Esta interpretación del concepto de funcionario no ha sido objeto de reiteración por ninguna de las salas del Consejo de Estado, ni se acoge en esta oportunidad, por las razones que a continuación se explican en detalle.

Del concepto de funcionario, en sentido estricto

El funcionario, en rigor jurídico, es aquel servidor público que desempeña funciones públicas de manera individual y se haya investido de autoridad, jurisdicción o mando. Así lo precisó esta Sección al acudir a la noción estricta para interpretar conforme a ella una disposición local:

“El Acto Legislativo 01 de 1996, modificó el artículo 299 de la Constitución de 1991, pero no convirtió en funcionarios públicos a los diputados de las asambleas departamentales, pues los mantiene comprendidos en el género de servidores públicos. Mientras la disposición original decía que “Los diputados no tendrán la calidad de funcionarios públicos”, la vigente indica que ellos “tendrán la calidad de servidores públicos”, que es la misma calidad atribuida a “los miembros de las corporaciones públicas” (Carta, art. 123).

Es evidente, entonces, que los diputados, lo mismo que los demás miembros de las corporaciones públicas, como lo son los congresistas y los concejales municipales y distritales, no pueden tener la calidad de funcionarios públicos, pues, de un lado, no tienen ni desempeñan funciones públicas de manera individual y del otro, no están investidos de autoridad, jurisdicción ni mando, que distinguen al funcionario público.

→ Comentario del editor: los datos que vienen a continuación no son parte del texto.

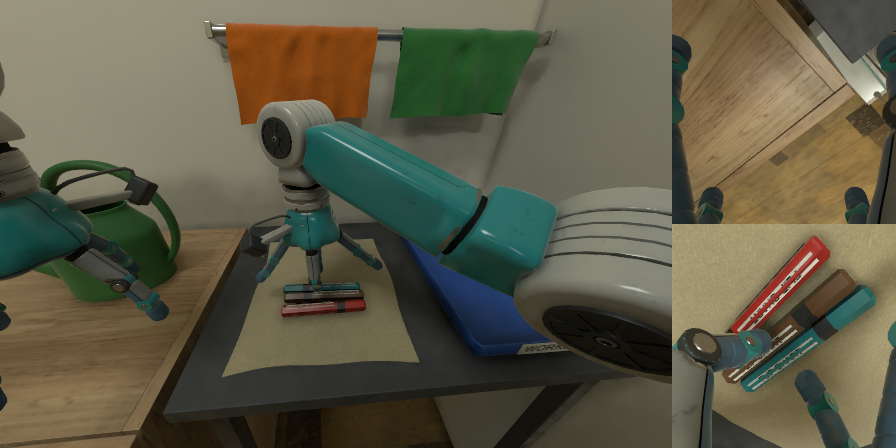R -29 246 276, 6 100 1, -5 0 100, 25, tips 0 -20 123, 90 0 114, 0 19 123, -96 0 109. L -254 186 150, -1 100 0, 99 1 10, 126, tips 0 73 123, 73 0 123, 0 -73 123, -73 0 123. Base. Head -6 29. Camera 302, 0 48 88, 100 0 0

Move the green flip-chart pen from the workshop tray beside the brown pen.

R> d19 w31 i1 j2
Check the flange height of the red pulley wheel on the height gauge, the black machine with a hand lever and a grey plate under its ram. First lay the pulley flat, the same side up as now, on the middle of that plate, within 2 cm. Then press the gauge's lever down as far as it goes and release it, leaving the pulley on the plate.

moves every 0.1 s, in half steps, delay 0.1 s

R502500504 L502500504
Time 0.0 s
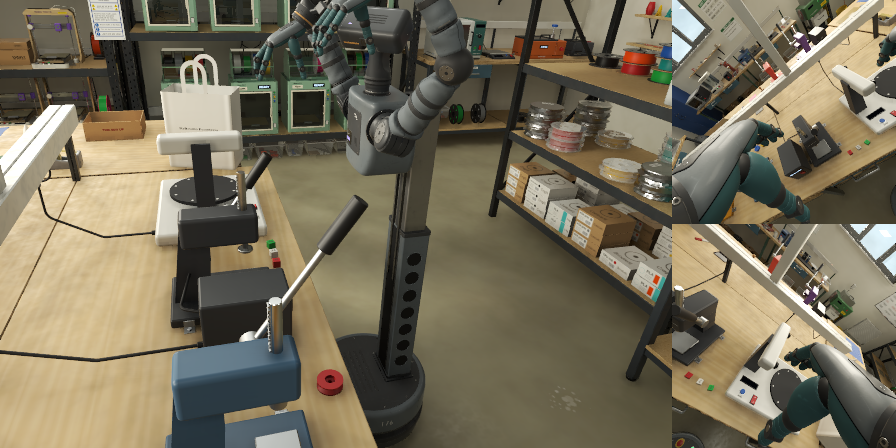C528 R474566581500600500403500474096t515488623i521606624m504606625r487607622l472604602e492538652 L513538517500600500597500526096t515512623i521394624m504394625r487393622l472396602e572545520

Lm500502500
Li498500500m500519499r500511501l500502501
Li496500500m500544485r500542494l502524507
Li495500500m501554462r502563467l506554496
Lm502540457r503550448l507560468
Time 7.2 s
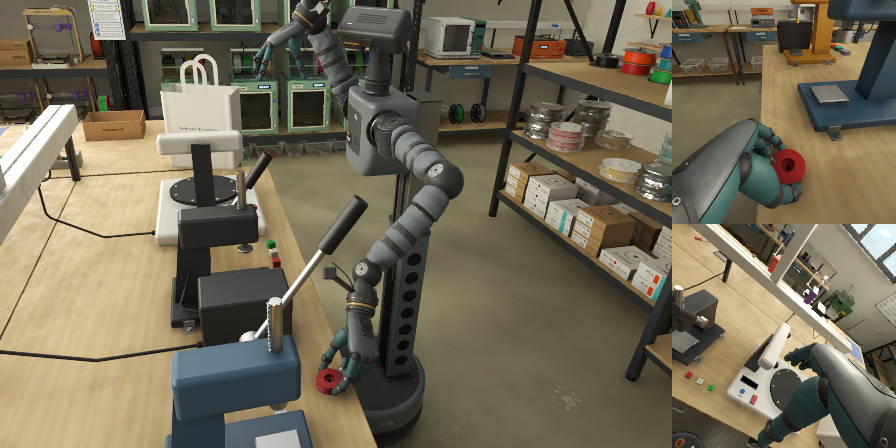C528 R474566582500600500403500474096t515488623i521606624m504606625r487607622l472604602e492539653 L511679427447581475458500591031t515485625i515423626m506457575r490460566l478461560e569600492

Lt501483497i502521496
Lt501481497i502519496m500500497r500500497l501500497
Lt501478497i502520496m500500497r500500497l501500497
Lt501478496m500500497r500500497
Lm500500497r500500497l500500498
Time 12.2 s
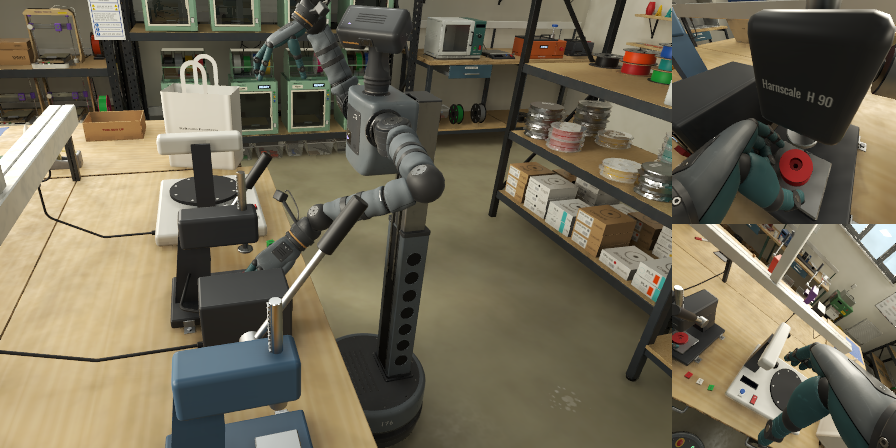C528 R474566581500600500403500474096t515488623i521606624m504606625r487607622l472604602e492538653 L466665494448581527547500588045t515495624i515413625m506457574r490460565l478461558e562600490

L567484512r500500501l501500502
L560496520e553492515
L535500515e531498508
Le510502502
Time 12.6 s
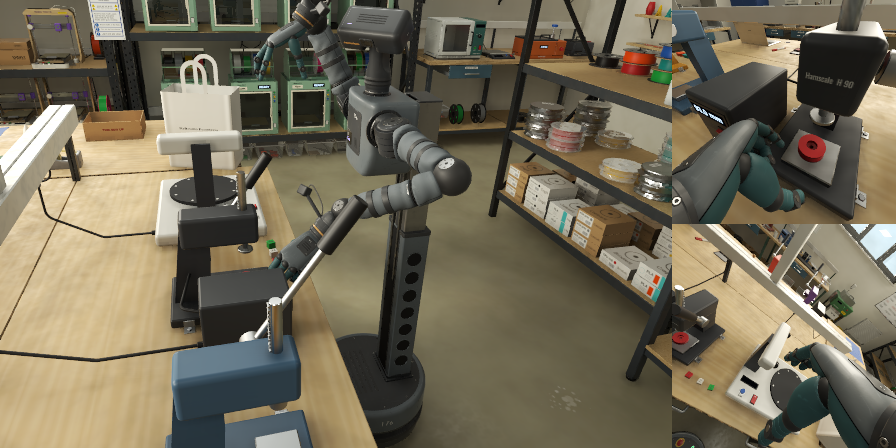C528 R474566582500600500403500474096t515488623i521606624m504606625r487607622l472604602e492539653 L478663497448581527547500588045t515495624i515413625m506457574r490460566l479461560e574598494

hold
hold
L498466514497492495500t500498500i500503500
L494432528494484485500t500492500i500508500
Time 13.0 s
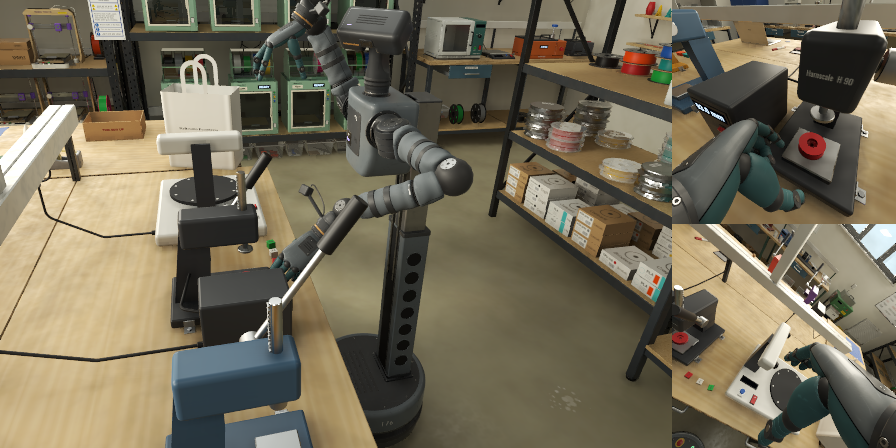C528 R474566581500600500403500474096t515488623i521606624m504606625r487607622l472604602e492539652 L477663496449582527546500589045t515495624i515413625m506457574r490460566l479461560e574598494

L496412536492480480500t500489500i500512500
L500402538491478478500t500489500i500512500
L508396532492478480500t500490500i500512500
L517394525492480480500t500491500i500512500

En cada una de las ramas y órganos del poder existen distintas clases de servidores públicos que la Constitución y la ley han clasificado con diferentes criterios por razón de la naturaleza de la función desempeñada (con autoridad y jurisdicción, o de apoyo y colaboración); o por el tipo de entidad donde se labora (sector central o descentralizado de la administración); o por la clase del vínculo de incorporación al servicio (contrato de trabajo o relación legal y reglamentaria).

De todos los cuerpos de normas que reglamentan la vinculación de las personas a los servicios del Estado y del oficio que desempeñan, solo la ley estatutaria de la administración de justicia consagra el concepto de funcionario distinguido con los elementos de autoridad y jurisdicción.

(...).

Es la ley estatutaria de la administración de justicia, la que ha venido a consagrar el concepto, lo cual no significa que en las demás ramas del poder no tenga aplicación, ni exista la misma diferencia entre funcionarios y empleados.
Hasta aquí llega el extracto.